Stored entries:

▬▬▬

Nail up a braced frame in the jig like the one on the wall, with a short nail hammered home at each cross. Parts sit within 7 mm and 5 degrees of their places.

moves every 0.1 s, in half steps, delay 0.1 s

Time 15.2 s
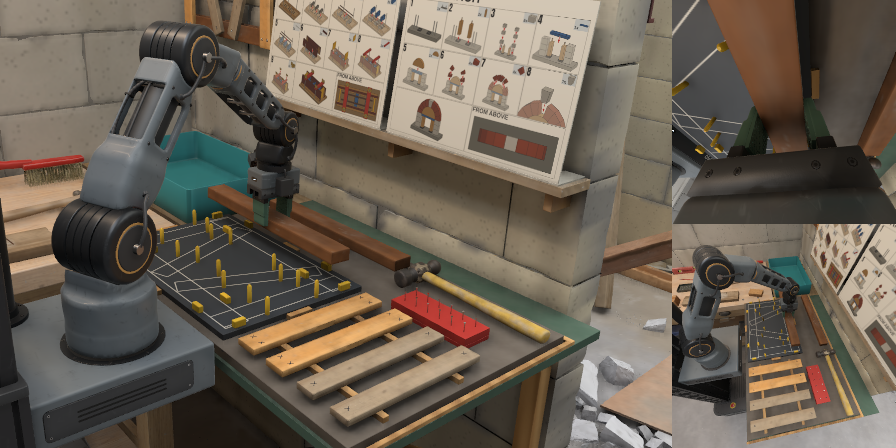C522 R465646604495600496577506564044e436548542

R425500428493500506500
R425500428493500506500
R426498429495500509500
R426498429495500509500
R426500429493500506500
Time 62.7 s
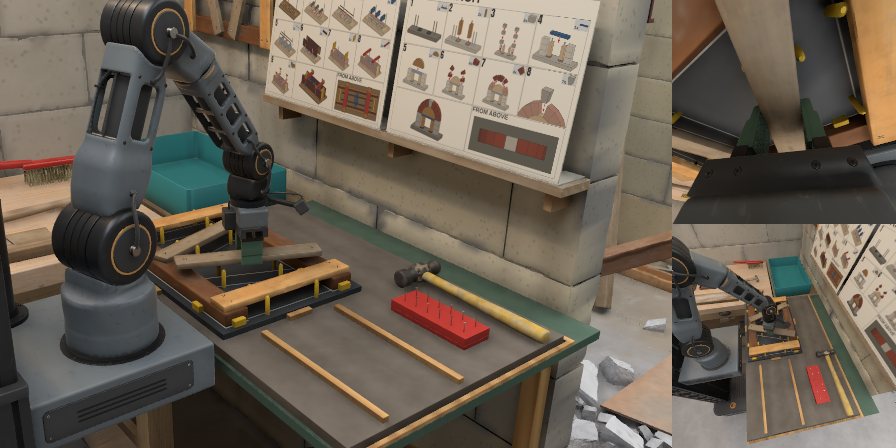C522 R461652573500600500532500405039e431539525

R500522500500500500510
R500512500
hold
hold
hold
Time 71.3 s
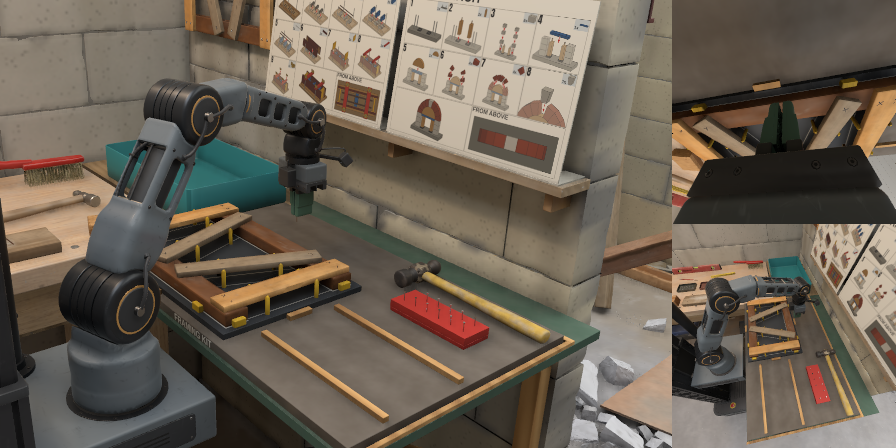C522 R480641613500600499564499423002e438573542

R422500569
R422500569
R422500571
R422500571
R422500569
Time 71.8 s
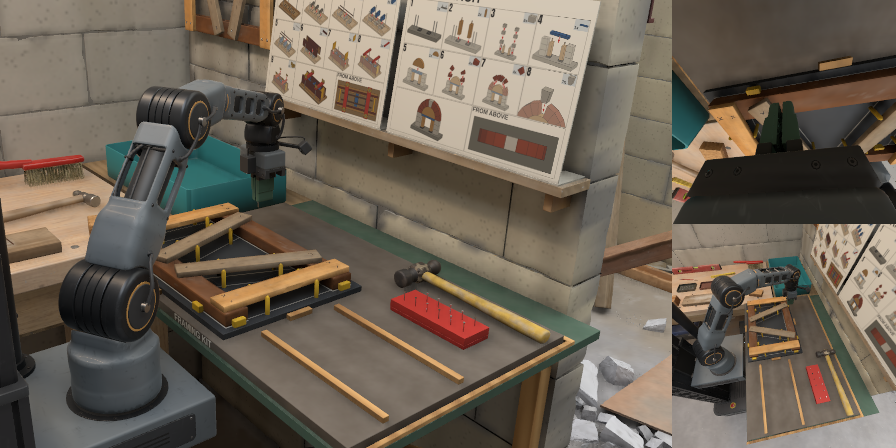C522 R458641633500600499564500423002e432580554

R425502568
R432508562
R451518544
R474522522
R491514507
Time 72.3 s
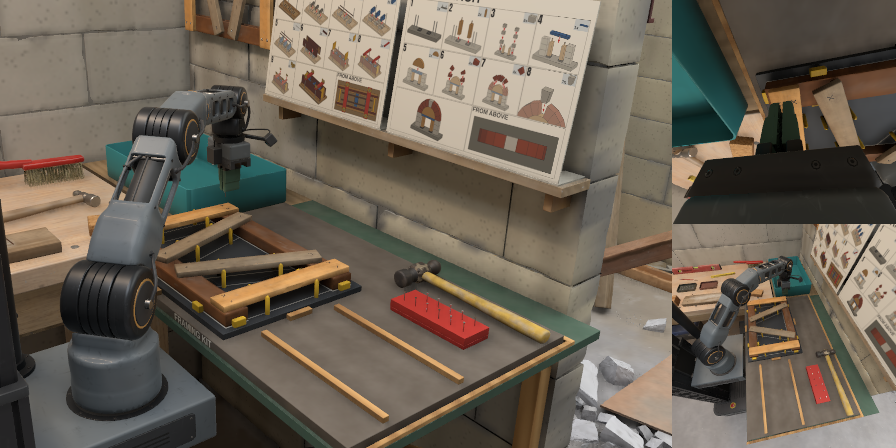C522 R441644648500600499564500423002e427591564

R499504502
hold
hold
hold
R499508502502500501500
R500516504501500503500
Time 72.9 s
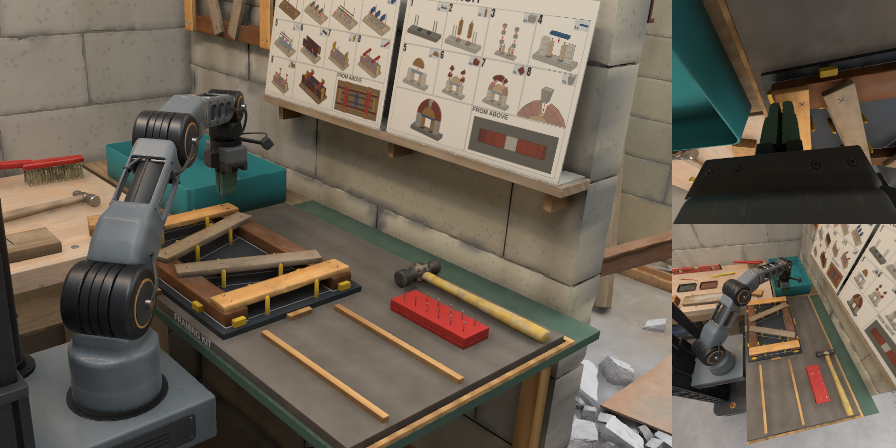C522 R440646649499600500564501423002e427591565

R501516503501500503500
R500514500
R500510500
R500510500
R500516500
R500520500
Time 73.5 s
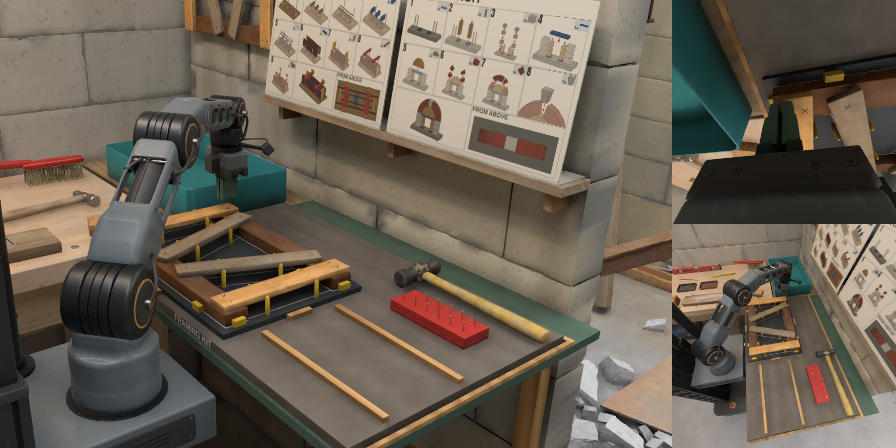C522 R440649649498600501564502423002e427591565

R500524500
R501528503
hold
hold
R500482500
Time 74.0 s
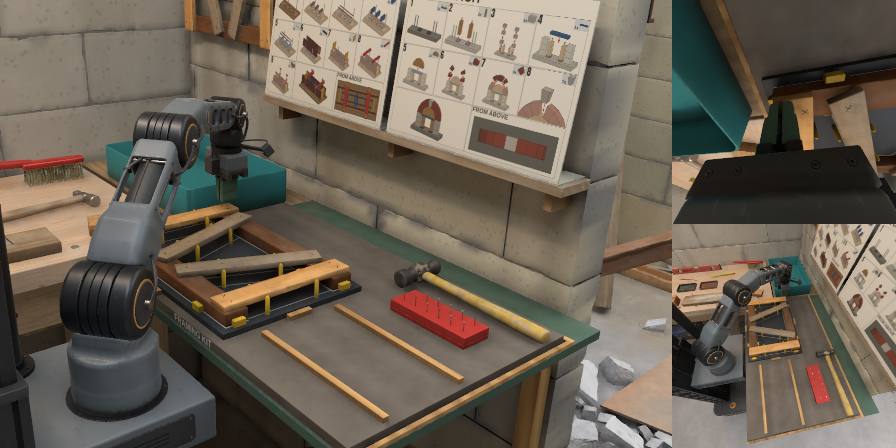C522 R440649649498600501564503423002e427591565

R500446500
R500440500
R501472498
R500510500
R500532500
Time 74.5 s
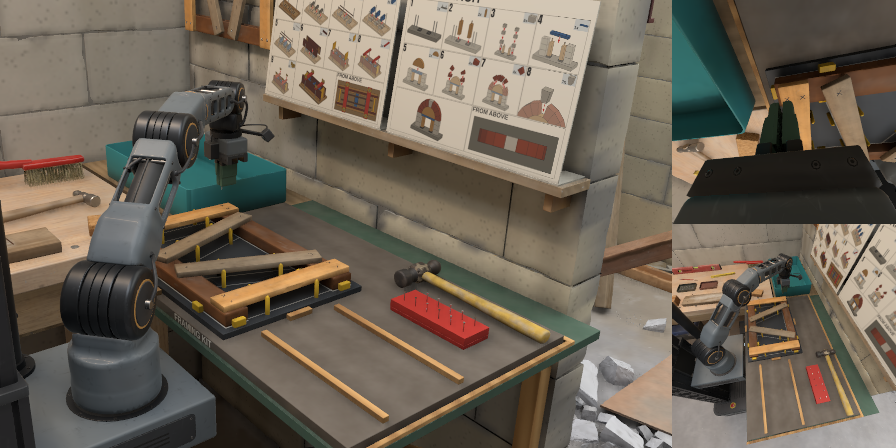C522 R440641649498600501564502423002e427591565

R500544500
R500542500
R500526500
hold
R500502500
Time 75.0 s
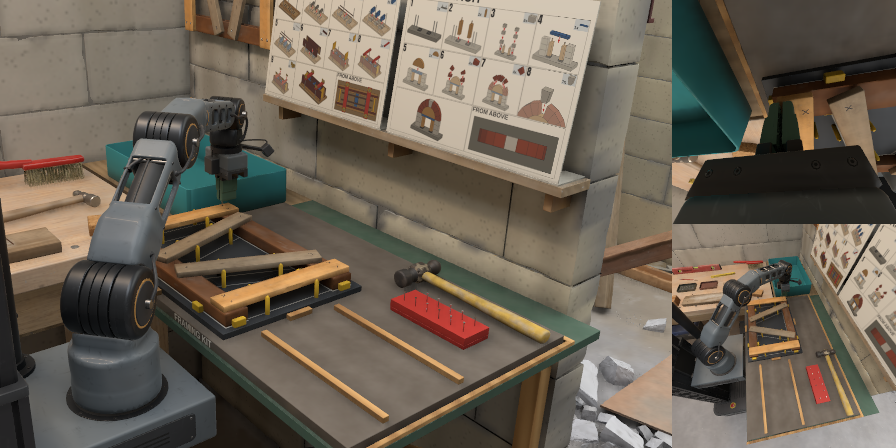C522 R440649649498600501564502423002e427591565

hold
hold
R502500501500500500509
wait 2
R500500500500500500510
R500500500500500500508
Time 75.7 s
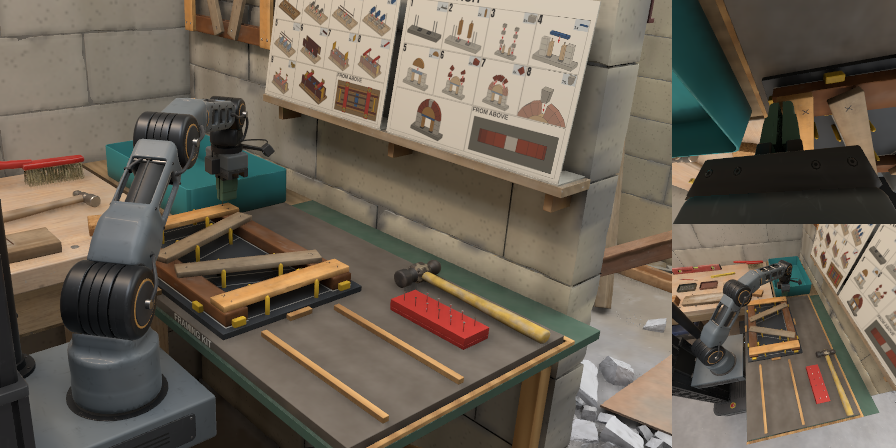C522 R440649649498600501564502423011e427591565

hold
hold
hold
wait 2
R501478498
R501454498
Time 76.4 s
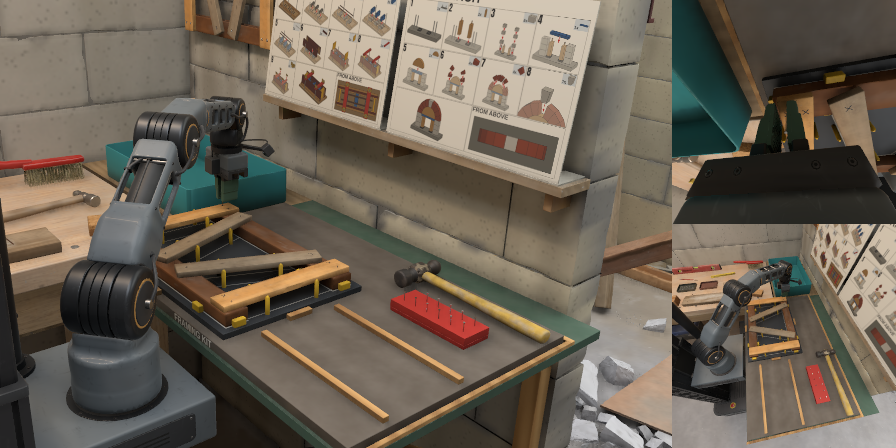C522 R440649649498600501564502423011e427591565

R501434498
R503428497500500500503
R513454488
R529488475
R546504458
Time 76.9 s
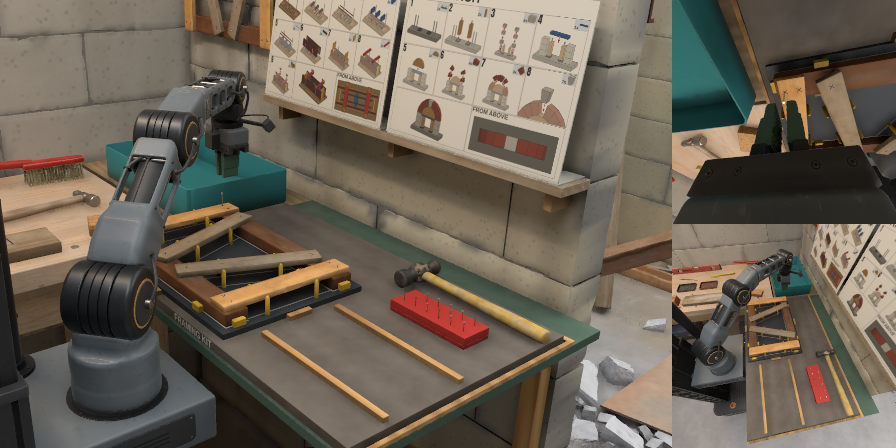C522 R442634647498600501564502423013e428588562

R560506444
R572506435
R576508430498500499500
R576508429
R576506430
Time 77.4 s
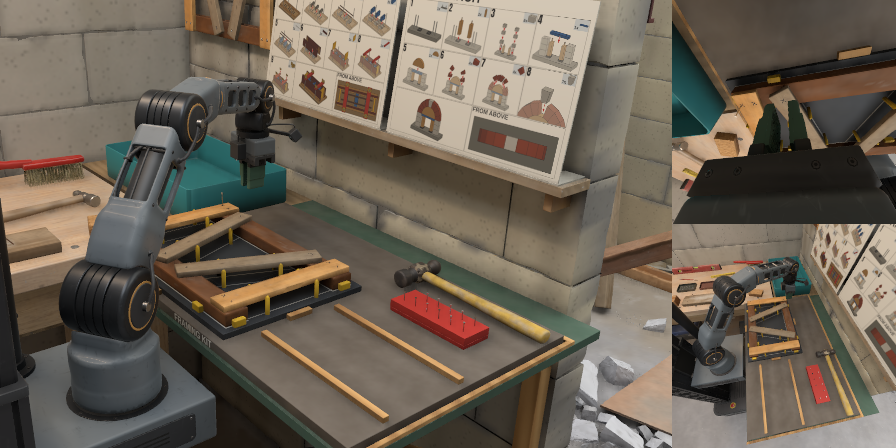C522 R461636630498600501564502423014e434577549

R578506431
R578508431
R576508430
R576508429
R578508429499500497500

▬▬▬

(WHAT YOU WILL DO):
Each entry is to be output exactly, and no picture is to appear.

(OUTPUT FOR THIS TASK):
Nail up a braced frame in the jig like the one on the wall, with a short nail hammered home at each cross. Parts sit within 7 mm and 5 degrees of their places.

moves every 0.1 s, in half steps, delay 0.1 s

Time 15.2 s
C522 R465646604495600496577506564044e436548542

R425500428493500506500
R425500428493500506500
R426498429495500509500
R426498429495500509500
R426500429493500506500
Time 62.7 s
C522 R461652573500600500532500405039e431539525

R500522500500500500510
R500512500
hold
hold
hold
Time 71.3 s
C522 R480641613500600499564499423002e438573542

R422500569
R422500569
R422500571
R422500571
R422500569
Time 71.8 s
C522 R458641633500600499564500423002e432580554

R425502568
R432508562
R451518544
R474522522
R491514507
Time 72.3 s
C522 R441644648500600499564500423002e427591564

R499504502
hold
hold
hold
R499508502502500501500
R500516504501500503500
Time 72.9 s
C522 R440646649499600500564501423002e427591565

R501516503501500503500
R500514500
R500510500
R500510500
R500516500
R500520500
Time 73.5 s
C522 R440649649498600501564502423002e427591565

R500524500
R501528503
hold
hold
R500482500
Time 74.0 s
C522 R440649649498600501564503423002e427591565

R500446500
R500440500
R501472498
R500510500
R500532500
Time 74.5 s
C522 R440641649498600501564502423002e427591565

R500544500
R500542500
R500526500
hold
R500502500
Time 75.0 s
C522 R440649649498600501564502423002e427591565

hold
hold
R502500501500500500509
wait 2
R500500500500500500510
R500500500500500500508
Time 75.7 s
C522 R440649649498600501564502423011e427591565

hold
hold
hold
wait 2
R501478498
R501454498
Time 76.4 s
C522 R440649649498600501564502423011e427591565

R501434498
R503428497500500500503
R513454488
R529488475
R546504458
Time 76.9 s
C522 R442634647498600501564502423013e428588562

R560506444
R572506435
R576508430498500499500
R576508429
R576506430
Time 77.4 s
C522 R461636630498600501564502423014e434577549

R578506431
R578508431
R576508430
R576508429
R578508429499500497500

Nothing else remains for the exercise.